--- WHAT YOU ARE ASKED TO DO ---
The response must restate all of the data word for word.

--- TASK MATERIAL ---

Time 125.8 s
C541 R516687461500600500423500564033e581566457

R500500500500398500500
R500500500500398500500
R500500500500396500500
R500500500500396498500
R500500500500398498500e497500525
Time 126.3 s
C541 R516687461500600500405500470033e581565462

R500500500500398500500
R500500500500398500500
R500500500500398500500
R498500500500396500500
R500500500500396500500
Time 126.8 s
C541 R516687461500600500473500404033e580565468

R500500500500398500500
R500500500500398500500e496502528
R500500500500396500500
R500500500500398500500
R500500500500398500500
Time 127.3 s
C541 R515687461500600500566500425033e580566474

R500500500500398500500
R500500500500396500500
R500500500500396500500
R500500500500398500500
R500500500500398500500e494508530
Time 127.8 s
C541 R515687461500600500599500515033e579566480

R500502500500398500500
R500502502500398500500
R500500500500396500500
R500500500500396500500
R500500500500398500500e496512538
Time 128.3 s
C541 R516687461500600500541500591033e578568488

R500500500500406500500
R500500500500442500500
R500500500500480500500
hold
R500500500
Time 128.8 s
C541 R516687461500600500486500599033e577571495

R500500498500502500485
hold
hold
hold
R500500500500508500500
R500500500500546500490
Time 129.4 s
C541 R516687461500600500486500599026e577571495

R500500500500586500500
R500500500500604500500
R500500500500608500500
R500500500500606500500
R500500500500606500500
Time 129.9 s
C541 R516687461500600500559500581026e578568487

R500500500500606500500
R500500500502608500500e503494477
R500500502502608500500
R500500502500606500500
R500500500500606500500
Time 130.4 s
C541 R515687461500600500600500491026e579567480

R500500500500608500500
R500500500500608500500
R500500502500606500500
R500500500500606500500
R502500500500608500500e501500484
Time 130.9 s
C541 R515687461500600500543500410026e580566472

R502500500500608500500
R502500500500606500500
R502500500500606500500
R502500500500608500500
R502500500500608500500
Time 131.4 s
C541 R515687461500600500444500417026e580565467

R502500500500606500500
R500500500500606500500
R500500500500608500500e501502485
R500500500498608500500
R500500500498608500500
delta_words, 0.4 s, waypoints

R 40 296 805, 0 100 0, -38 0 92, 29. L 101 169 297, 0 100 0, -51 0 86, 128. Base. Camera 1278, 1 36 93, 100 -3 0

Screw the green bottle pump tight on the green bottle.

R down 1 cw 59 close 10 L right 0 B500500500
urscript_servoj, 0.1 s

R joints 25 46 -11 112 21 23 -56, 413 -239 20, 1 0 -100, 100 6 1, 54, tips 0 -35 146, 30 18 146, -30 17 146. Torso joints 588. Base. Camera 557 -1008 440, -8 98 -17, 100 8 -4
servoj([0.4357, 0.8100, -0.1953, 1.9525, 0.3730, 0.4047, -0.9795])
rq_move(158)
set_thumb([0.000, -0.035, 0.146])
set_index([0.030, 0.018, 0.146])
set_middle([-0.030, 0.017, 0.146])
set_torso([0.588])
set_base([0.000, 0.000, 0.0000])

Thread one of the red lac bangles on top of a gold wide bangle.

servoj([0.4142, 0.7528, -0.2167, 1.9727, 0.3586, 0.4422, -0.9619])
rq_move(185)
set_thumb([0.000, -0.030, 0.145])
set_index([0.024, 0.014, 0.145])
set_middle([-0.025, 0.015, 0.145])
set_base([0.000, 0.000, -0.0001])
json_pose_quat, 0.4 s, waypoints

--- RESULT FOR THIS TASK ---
Time 125.8 s
C541 R516687461500600500423500564033e581566457

R500500500500398500500
R500500500500398500500
R500500500500396500500
R500500500500396498500
R500500500500398498500e497500525
Time 126.3 s
C541 R516687461500600500405500470033e581565462

R500500500500398500500
R500500500500398500500
R500500500500398500500
R498500500500396500500
R500500500500396500500
Time 126.8 s
C541 R516687461500600500473500404033e580565468

R500500500500398500500
R500500500500398500500e496502528
R500500500500396500500
R500500500500398500500
R500500500500398500500
Time 127.3 s
C541 R515687461500600500566500425033e580566474

R500500500500398500500
R500500500500396500500
R500500500500396500500
R500500500500398500500
R500500500500398500500e494508530
Time 127.8 s
C541 R515687461500600500599500515033e579566480

R500502500500398500500
R500502502500398500500
R500500500500396500500
R500500500500396500500
R500500500500398500500e496512538
Time 128.3 s
C541 R516687461500600500541500591033e578568488

R500500500500406500500
R500500500500442500500
R500500500500480500500
hold
R500500500
Time 128.8 s
C541 R516687461500600500486500599033e577571495

R500500498500502500485
hold
hold
hold
R500500500500508500500
R500500500500546500490
Time 129.4 s
C541 R516687461500600500486500599026e577571495

R500500500500586500500
R500500500500604500500
R500500500500608500500
R500500500500606500500
R500500500500606500500
Time 129.9 s
C541 R516687461500600500559500581026e578568487

R500500500500606500500
R500500500502608500500e503494477
R500500502502608500500
R500500502500606500500
R500500500500606500500
Time 130.4 s
C541 R515687461500600500600500491026e579567480

R500500500500608500500
R500500500500608500500
R500500502500606500500
R500500500500606500500
R502500500500608500500e501500484
Time 130.9 s
C541 R515687461500600500543500410026e580566472

R502500500500608500500
R502500500500606500500
R502500500500606500500
R502500500500608500500
R502500500500608500500
Time 131.4 s
C541 R515687461500600500444500417026e580565467

R502500500500606500500
R500500500500606500500
R500500500500608500500e501502485
R500500500498608500500
R500500500498608500500
delta_words, 0.4 s, waypoints

R 40 296 805, 0 100 0, -38 0 92, 29. L 101 169 297, 0 100 0, -51 0 86, 128. Base. Camera 1278, 1 36 93, 100 -3 0

Screw the green bottle pump tight on the green bottle.

R down 1 cw 59 close 10 L right 0 B500500500
urscript_servoj, 0.1 s

R joints 25 46 -11 112 21 23 -56, 413 -239 20, 1 0 -100, 100 6 1, 54, tips 0 -35 146, 30 18 146, -30 17 146. Torso joints 588. Base. Camera 557 -1008 440, -8 98 -17, 100 8 -4
servoj([0.4357, 0.8100, -0.1953, 1.9525, 0.3730, 0.4047, -0.9795])
rq_move(158)
set_thumb([0.000, -0.035, 0.146])
set_index([0.030, 0.018, 0.146])
set_middle([-0.030, 0.017, 0.146])
set_torso([0.588])
set_base([0.000, 0.000, 0.0000])

Thread one of the red lac bangles on top of a gold wide bangle.

servoj([0.4142, 0.7528, -0.2167, 1.9727, 0.3586, 0.4422, -0.9619])
rq_move(185)
set_thumb([0.000, -0.030, 0.145])
set_index([0.024, 0.014, 0.145])
set_middle([-0.025, 0.015, 0.145])
set_base([0.000, 0.000, -0.0001])
json_pose_quat, 0.4 s, waypoints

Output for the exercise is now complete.